The condition \(CR(tp) / CR_{\infty } < 1 / 2\) may be violated for the general incidence model. If the epidemic data do not satisfy this condition, then the SIR model (2.9), (2.10), (2.11) may not be valid for epidemic analysis. A numerical example of a general incidence model not satisfying \(CR(tp) / CR_{\infty }< 1 / 2\) is given in Fig. 11. Examples of epidemic reported case data not satisfying \(CR(tp) / CR_{\infty } < 1 / 2\) are the 2013–2014 and 2014–2015 seasonal influenza epidemics in Puerto RicoFootnote 2 illustrated in Fig. 12.

Fig. 11
figure 11

The general incidence model (5.6), (5.7) with \(\tau = 0.14 \times 10^{-6}\), \(\nu = 3.0\), \(p = 1.09\), \(q = 0.1\), \(S_0 = 3{,}500{,}000\), \(I_0 = 1000\). \(\nu \) corresponds to all cases being reported. \(\mathbb {R}_0 = 1.105\), \(tp = 22.74\), \(\nu I(tp) = 6829\), \(CR(tp) = 114{,}984\), \(CR_{\infty } = 210{,}828\).

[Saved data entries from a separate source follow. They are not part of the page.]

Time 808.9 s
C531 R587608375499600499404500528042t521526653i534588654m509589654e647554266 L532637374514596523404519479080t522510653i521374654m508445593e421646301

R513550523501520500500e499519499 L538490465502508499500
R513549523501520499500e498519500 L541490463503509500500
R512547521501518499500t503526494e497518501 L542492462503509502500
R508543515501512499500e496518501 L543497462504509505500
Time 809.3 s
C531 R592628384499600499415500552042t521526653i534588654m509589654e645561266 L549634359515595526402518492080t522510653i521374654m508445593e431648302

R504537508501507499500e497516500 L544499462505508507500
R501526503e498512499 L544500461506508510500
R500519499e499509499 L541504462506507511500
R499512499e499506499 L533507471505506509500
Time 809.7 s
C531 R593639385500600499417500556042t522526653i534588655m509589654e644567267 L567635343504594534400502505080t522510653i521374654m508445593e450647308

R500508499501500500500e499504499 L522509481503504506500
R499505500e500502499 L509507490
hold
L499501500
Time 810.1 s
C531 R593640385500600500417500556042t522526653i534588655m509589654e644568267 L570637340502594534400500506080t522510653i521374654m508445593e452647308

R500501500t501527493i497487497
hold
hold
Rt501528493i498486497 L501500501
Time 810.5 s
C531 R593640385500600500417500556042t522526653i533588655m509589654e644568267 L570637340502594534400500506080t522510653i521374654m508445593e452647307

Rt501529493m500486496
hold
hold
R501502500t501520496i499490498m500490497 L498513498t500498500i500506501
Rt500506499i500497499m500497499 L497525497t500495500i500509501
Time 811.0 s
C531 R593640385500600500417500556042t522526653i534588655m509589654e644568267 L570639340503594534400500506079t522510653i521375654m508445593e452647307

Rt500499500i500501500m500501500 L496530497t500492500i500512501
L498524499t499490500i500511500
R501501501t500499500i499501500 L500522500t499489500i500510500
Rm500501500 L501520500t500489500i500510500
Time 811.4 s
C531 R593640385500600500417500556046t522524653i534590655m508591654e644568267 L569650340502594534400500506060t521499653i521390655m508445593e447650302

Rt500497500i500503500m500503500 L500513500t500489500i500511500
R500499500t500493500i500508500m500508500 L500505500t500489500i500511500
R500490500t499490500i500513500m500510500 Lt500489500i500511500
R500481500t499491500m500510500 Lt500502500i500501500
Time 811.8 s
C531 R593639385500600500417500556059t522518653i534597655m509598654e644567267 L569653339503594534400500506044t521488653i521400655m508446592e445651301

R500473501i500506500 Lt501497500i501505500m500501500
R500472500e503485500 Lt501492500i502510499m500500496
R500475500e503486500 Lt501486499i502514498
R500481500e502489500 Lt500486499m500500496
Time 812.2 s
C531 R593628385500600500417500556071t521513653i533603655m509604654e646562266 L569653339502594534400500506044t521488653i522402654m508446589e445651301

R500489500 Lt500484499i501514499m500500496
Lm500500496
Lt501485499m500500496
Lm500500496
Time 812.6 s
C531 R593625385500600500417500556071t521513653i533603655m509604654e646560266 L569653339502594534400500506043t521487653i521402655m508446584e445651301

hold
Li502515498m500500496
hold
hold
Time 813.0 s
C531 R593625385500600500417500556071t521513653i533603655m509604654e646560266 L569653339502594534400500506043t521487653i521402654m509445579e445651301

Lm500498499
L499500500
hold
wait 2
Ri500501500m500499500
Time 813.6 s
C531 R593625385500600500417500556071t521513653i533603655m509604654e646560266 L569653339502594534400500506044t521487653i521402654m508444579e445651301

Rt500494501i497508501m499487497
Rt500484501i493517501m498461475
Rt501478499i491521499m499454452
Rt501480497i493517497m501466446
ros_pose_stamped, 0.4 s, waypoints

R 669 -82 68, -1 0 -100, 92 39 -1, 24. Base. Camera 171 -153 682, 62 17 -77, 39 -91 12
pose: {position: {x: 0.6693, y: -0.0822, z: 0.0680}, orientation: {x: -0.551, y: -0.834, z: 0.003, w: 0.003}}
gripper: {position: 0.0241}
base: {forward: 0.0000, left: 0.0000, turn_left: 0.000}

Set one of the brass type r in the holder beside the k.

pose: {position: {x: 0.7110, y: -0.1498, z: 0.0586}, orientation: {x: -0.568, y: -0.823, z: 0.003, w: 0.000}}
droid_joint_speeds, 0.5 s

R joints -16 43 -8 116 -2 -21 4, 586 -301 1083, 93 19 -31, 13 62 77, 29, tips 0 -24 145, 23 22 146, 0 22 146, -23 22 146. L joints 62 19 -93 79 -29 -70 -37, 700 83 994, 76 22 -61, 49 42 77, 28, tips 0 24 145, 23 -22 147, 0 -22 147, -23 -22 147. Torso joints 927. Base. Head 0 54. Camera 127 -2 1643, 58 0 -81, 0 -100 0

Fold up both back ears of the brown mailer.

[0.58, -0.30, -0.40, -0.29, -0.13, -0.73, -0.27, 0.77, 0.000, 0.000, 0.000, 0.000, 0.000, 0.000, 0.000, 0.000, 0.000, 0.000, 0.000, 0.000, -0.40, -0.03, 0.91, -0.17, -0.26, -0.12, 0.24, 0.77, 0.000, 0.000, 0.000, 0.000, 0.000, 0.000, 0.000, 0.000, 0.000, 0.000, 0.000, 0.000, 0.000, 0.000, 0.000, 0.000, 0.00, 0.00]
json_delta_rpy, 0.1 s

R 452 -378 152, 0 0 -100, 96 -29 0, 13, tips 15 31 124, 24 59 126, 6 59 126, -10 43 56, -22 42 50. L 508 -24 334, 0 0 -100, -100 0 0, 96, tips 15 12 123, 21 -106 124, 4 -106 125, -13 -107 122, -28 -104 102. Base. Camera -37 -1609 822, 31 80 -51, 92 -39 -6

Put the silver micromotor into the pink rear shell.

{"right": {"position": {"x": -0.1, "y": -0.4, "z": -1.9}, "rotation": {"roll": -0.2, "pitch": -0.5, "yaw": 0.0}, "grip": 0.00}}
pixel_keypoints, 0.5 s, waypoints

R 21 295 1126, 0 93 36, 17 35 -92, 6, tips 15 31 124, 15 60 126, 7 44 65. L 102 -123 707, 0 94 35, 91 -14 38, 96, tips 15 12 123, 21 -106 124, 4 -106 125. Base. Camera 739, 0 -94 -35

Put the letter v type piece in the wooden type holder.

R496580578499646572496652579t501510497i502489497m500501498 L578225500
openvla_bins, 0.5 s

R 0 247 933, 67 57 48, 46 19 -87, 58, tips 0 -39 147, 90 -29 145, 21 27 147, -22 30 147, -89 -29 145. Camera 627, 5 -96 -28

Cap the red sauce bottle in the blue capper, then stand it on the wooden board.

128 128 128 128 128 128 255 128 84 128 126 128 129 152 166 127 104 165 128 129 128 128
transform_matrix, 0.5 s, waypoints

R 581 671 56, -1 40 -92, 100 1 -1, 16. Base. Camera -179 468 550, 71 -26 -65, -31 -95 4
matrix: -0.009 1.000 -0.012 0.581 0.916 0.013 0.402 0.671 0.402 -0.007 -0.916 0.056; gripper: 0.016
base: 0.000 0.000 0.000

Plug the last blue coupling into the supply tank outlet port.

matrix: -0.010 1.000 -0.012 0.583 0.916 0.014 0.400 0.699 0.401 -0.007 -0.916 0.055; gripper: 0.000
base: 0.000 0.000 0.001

The cumulative reported cases do not satisfy \(CR(tp) / CR_{\infty } < 1/2\)

Fig. 12
figure 12

Weekly reported cases of seasonal influenza epidemics in Puerto Rico in the 2013–2014 and 2014–2015 seasons. The cumulative reported cases (corresponding to the areas below the graphs) do not satisfy \(CR(tp) / CR_{\infty } < 1/2\) for either season

5.3 More general epidemic models

In many cases epidemic data do not show a simple rise and fall of the reported cases. One example is found in models with multi-group infected populations. In Magal et al. (2016) a two-group model, with super-spreaders and ordinary spreaders, yielded a two-peak output of the total infected population for the SARS influenza outbreak in Singapore in 2003. Spatial heterogeneity is also important in modeling the spread of epidemics. One example is given in Fitzgibbon et al. (2017) of the 2015–2016 Zika epidemic in Rio de Janeiro, Brazil. Another example is given in Magal et al. (Submitted) of the geographical spread of the 2015–2016 seasonal influenza epidemic in Puerto Rico, in which the reported infected cases show an early high peak and a later low peak (Fig. 8). The multiple peaks in this case can be attributed to spatial variation in the course of epidemic. Models incorporating the disease phase of infected individuals with a continuum disease age variable can track the rise of infectiousness, and in particular the pre-symptomatic periods of infectiousness (Blaser et al. 2010). Models involving time dependent transmission and removal rates, corresponding to public behavioral changes are also important, and considerations of time dependent parameters were treated by Hadeler (2011a, b) and Stadler et al. (2013). These examples illustrate the need for extension of the work here to identify parameters in epidemic models that incorporate additional features of outbreak epidemic diseases.